Calcite rafts are formed when water flows over a flat surface, and the water dissolves the calcite and deposits it in layers, evaporating, leaving behind the calcite. These formations can be large or small, depending on the size of the pool that created them.

The calcite can be transparent or opaque, depending on its dissolved soil. The size of the crystals also varies greatly, some are only a few millimeters long while others are several centimeters in length.

Image shows white and orange calcite rafts, formations found in caves where water flowed over a flat surface.

9.   Flowstone

Flowstone is one of the most distinctive cave formations, as it forms in a very particular way.

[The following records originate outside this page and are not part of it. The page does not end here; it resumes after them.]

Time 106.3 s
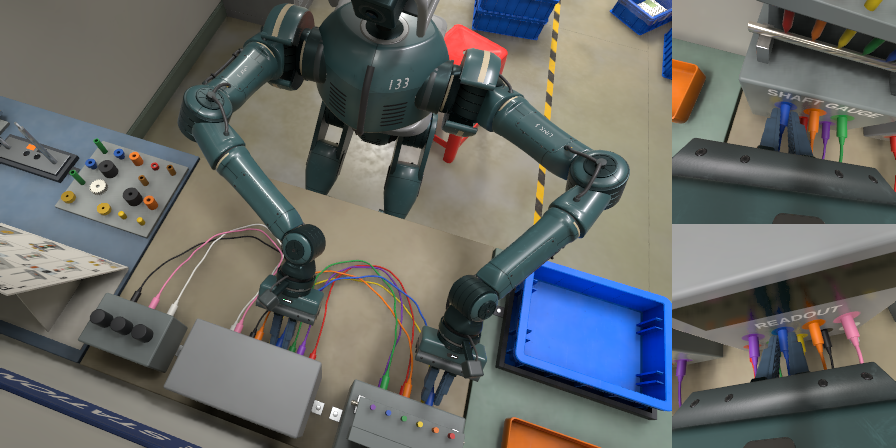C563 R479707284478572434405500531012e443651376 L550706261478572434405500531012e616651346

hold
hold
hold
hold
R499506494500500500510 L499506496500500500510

When mineral-rich water flows down a cave wall, gently depositing calcium carbonate over time.

Then, as the water evaporates from an underground lake, it leaves behind the minerals in the water. As more and more water evaporates and leaves these minerals behind, they form crystals in layers that look like a stack of plates, and the layers are called “flowstone.”

The flowstone formed by minerals in the water is often beautiful, and it can be clear, white, or colored with other hues like yellow and red.

Flowstone formations found at Carlsbad Caverns National Park.
Flowstone formations in the caves of Carlsbad Caverns National Park

Sometimes flowstones are so thin that they look like glassy sheets of ice lying on top of the cave floor; other times, they can be pretty thick and even have stalactites growing up from them.

Flowstones come in many different types—some resemble rippled sand dunes; others have filigreed patterns similar to frosting on a cake; others look like frozen waterfalls or even coral reefs.

They are usually white or grayish in color, although they can sometimes be red if they contain iron oxides (rust).

When examining flowstone formations, keep in mind that any surface that’s not exposed directly to light will be covered by a thick layer of dust or dirt.


We hope you have enjoyed learning about the different cave formations. We know that it can be hard to remember all of them, and some are more difficult than others. But once you start spotting them in the caves you visit, you will surely remember their names easier. If you’re interested in caving like a professional, it’s essential not only to memorize these names but also how they were created, and what it means about the cave they are in.